Labor organizers accuse Apple of anti-union actions as they back off of an impending election to recognize the Atlanta Apple Store union.

David Lumb Mobile Reporter
David Lumb is a mobile reporter covering how on-the-go gadgets like phones, tablets and smartwatches change our lives. Over the last decade, he's reviewed phones for TechRadar as well as covered tech, gaming, and culture for Engadget, Popular Mechanics, NBC Asian America, Increment, Fast Company and others. As a true Californian, he lives for coffee, beaches and burritos.
Expertise smartphones, smartwatches, tablets, telecom industry, mobile semiconductors, mobile gaming
David Lumb
2 min read
The Apple logo affixed to an office building.
Laurenz Heymann | Unsplash

Employees at an Apple Store in Atlanta reportedly won't be voting to unionize just yet: organizers have withdrawn their request for a union election on June 2, accusing Apple of union-busting activity.

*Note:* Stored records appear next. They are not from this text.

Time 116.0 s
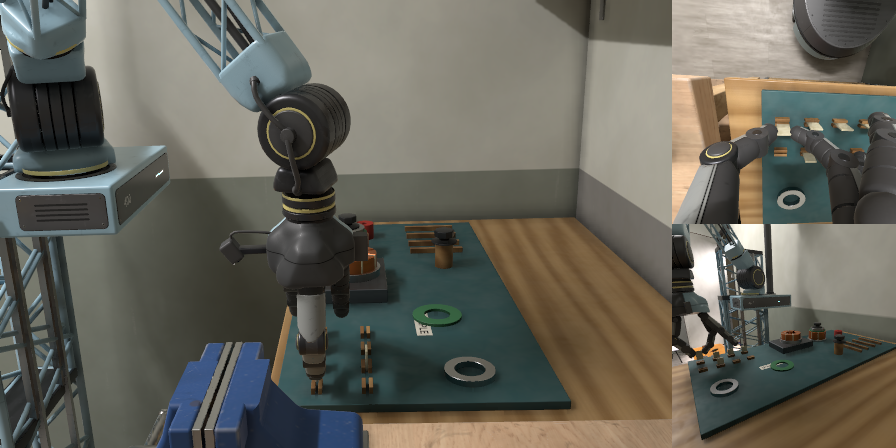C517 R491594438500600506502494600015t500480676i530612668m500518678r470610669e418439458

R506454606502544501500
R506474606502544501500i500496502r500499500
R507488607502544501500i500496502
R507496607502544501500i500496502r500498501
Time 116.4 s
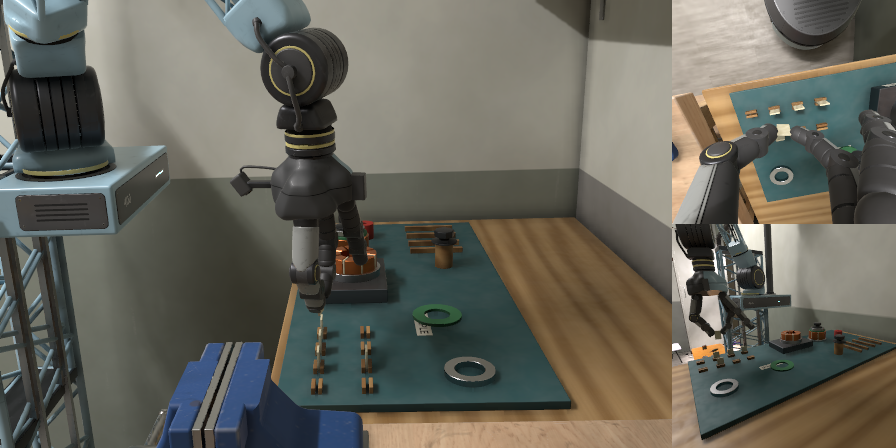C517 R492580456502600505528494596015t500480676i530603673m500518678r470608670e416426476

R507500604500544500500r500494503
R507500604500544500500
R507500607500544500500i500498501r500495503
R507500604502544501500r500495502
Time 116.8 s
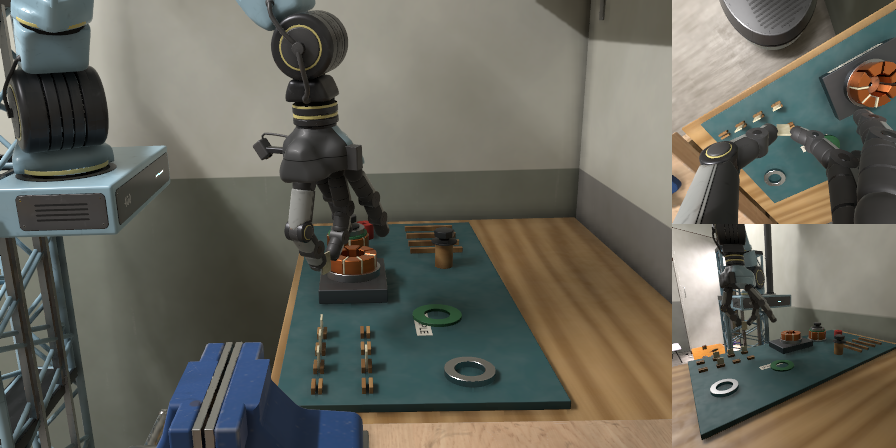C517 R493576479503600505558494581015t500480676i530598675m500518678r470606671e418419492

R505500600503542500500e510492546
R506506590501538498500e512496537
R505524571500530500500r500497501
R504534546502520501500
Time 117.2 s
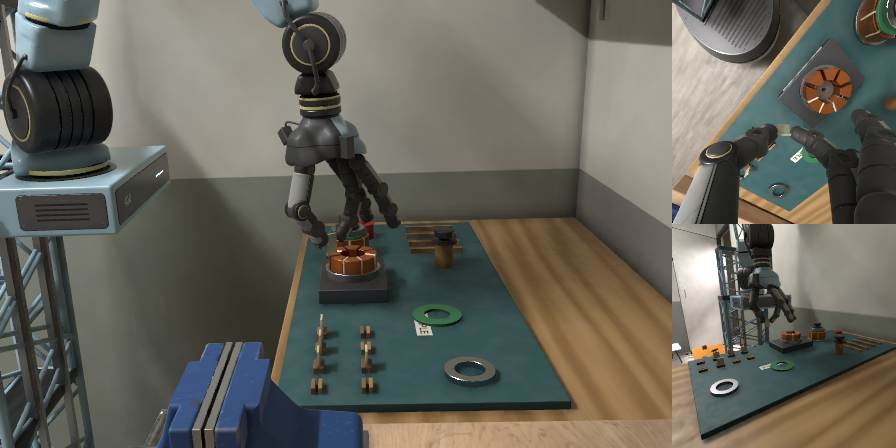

The Communications Workers of America (CWA), which represents the organizing workers at the Apple Store in Cumberland Mall, Atlanta, alleged that Apple's violations of the National Labor Relations Act "have made a free and fair election impossible," according to an emailed statement seen by Bloomberg. The CWA is also concerned that COVID infections among workers would limit eligible workers from safely voting. 

Workers had organized with the CWA to file for a union election with the National Labor Relations Board (NLRB) in April. According to NLRB rules, after withdrawing from this election, the vote is canceled and the CWA can petition to represent the workers in six months.

The Cumberland Mall employees are one of two groups of Apple Store workers seeking to unionize. The other, organizing under the group moniker Fruit Stand Workers United, are located in Apple's Grand Central Terminal store in New York and are affiliated with Workers United.

Neither the CWA nor Apple have responded to request for comment by time of publication.

The Apple Store union efforts are part of a larger movement of labor organization among retail, contract and warehouse workers in big tech companies. While Amazon warehouse workers in Staten Island, New York became the first among the tech giant to win their union election in the US back in April, a follow-up vote in May by workers at a different Staten Island location failed to unionize. Meanwhile, a group of contractors working for Google Fiber in Missouri successfully voted to unionize in March.